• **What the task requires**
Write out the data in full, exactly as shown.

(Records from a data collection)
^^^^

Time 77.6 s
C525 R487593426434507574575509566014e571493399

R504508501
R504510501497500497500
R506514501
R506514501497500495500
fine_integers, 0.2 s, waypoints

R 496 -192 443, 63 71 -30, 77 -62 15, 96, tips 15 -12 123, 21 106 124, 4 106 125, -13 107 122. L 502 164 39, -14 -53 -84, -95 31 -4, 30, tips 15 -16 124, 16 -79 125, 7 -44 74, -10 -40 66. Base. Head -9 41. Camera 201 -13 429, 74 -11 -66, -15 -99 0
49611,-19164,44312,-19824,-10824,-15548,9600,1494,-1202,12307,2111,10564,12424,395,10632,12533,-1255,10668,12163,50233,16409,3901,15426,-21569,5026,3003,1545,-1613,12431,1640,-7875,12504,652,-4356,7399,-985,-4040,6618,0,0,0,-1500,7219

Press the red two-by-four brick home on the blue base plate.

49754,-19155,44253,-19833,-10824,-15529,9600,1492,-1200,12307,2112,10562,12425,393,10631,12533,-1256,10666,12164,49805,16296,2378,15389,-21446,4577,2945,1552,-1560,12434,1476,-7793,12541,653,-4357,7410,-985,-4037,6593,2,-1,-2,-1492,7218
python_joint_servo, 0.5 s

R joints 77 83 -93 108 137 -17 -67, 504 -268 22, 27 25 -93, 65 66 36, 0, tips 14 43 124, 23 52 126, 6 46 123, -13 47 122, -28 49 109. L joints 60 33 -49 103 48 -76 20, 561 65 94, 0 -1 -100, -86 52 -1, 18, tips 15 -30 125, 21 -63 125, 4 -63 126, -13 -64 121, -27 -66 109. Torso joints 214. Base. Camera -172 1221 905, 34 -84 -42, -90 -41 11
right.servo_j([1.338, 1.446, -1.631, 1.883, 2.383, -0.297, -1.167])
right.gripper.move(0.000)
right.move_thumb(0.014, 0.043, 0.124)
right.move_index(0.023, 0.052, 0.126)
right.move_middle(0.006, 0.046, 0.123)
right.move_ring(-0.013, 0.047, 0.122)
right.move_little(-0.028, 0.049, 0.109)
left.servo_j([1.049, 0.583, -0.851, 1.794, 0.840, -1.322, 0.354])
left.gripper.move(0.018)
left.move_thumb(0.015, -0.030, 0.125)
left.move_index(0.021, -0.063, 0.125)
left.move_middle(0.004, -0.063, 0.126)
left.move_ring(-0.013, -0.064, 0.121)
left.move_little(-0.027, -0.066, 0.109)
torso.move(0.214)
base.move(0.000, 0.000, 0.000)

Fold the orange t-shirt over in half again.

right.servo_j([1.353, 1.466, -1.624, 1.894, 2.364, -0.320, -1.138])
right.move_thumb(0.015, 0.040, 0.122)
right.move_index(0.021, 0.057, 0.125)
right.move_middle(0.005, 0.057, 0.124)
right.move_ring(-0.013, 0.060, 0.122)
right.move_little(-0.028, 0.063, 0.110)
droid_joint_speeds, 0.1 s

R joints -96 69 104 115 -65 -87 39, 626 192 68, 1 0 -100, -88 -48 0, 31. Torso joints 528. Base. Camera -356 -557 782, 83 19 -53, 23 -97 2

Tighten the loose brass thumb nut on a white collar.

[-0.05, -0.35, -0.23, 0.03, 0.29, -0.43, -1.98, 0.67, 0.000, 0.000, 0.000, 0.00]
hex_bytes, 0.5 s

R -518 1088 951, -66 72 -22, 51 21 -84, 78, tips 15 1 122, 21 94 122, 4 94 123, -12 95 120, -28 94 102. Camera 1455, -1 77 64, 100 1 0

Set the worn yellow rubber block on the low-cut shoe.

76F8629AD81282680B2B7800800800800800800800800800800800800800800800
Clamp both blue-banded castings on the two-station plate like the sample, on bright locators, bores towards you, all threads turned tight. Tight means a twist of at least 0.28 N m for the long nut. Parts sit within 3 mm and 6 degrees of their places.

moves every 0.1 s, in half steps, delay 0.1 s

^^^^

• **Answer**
Time 77.6 s
C525 R487593426434507574575509566014e571493399

R504508501
R504510501497500497500
R506514501
R506514501497500495500
fine_integers, 0.2 s, waypoints

R 496 -192 443, 63 71 -30, 77 -62 15, 96, tips 15 -12 123, 21 106 124, 4 106 125, -13 107 122. L 502 164 39, -14 -53 -84, -95 31 -4, 30, tips 15 -16 124, 16 -79 125, 7 -44 74, -10 -40 66. Base. Head -9 41. Camera 201 -13 429, 74 -11 -66, -15 -99 0
49611,-19164,44312,-19824,-10824,-15548,9600,1494,-1202,12307,2111,10564,12424,395,10632,12533,-1255,10668,12163,50233,16409,3901,15426,-21569,5026,3003,1545,-1613,12431,1640,-7875,12504,652,-4356,7399,-985,-4040,6618,0,0,0,-1500,7219

Press the red two-by-four brick home on the blue base plate.

49754,-19155,44253,-19833,-10824,-15529,9600,1492,-1200,12307,2112,10562,12425,393,10631,12533,-1256,10666,12164,49805,16296,2378,15389,-21446,4577,2945,1552,-1560,12434,1476,-7793,12541,653,-4357,7410,-985,-4037,6593,2,-1,-2,-1492,7218
python_joint_servo, 0.5 s

R joints 77 83 -93 108 137 -17 -67, 504 -268 22, 27 25 -93, 65 66 36, 0, tips 14 43 124, 23 52 126, 6 46 123, -13 47 122, -28 49 109. L joints 60 33 -49 103 48 -76 20, 561 65 94, 0 -1 -100, -86 52 -1, 18, tips 15 -30 125, 21 -63 125, 4 -63 126, -13 -64 121, -27 -66 109. Torso joints 214. Base. Camera -172 1221 905, 34 -84 -42, -90 -41 11
right.servo_j([1.338, 1.446, -1.631, 1.883, 2.383, -0.297, -1.167])
right.gripper.move(0.000)
right.move_thumb(0.014, 0.043, 0.124)
right.move_index(0.023, 0.052, 0.126)
right.move_middle(0.006, 0.046, 0.123)
right.move_ring(-0.013, 0.047, 0.122)
right.move_little(-0.028, 0.049, 0.109)
left.servo_j([1.049, 0.583, -0.851, 1.794, 0.840, -1.322, 0.354])
left.gripper.move(0.018)
left.move_thumb(0.015, -0.030, 0.125)
left.move_index(0.021, -0.063, 0.125)
left.move_middle(0.004, -0.063, 0.126)
left.move_ring(-0.013, -0.064, 0.121)
left.move_little(-0.027, -0.066, 0.109)
torso.move(0.214)
base.move(0.000, 0.000, 0.000)

Fold the orange t-shirt over in half again.

right.servo_j([1.353, 1.466, -1.624, 1.894, 2.364, -0.320, -1.138])
right.move_thumb(0.015, 0.040, 0.122)
right.move_index(0.021, 0.057, 0.125)
right.move_middle(0.005, 0.057, 0.124)
right.move_ring(-0.013, 0.060, 0.122)
right.move_little(-0.028, 0.063, 0.110)
droid_joint_speeds, 0.1 s

R joints -96 69 104 115 -65 -87 39, 626 192 68, 1 0 -100, -88 -48 0, 31. Torso joints 528. Base. Camera -356 -557 782, 83 19 -53, 23 -97 2

Tighten the loose brass thumb nut on a white collar.

[-0.05, -0.35, -0.23, 0.03, 0.29, -0.43, -1.98, 0.67, 0.000, 0.000, 0.000, 0.00]
hex_bytes, 0.5 s

R -518 1088 951, -66 72 -22, 51 21 -84, 78, tips 15 1 122, 21 94 122, 4 94 123, -12 95 120, -28 94 102. Camera 1455, -1 77 64, 100 1 0

Set the worn yellow rubber block on the low-cut shoe.

76F8629AD81282680B2B7800800800800800800800800800800800800800800800
Clamp both blue-banded castings on the two-station plate like the sample, on bright locators, bores towards you, all threads turned tight. Tight means a twist of at least 0.28 N m for the long nut. Parts sit within 3 mm and 6 degrees of their places.

moves every 0.1 s, in half steps, delay 0.1 s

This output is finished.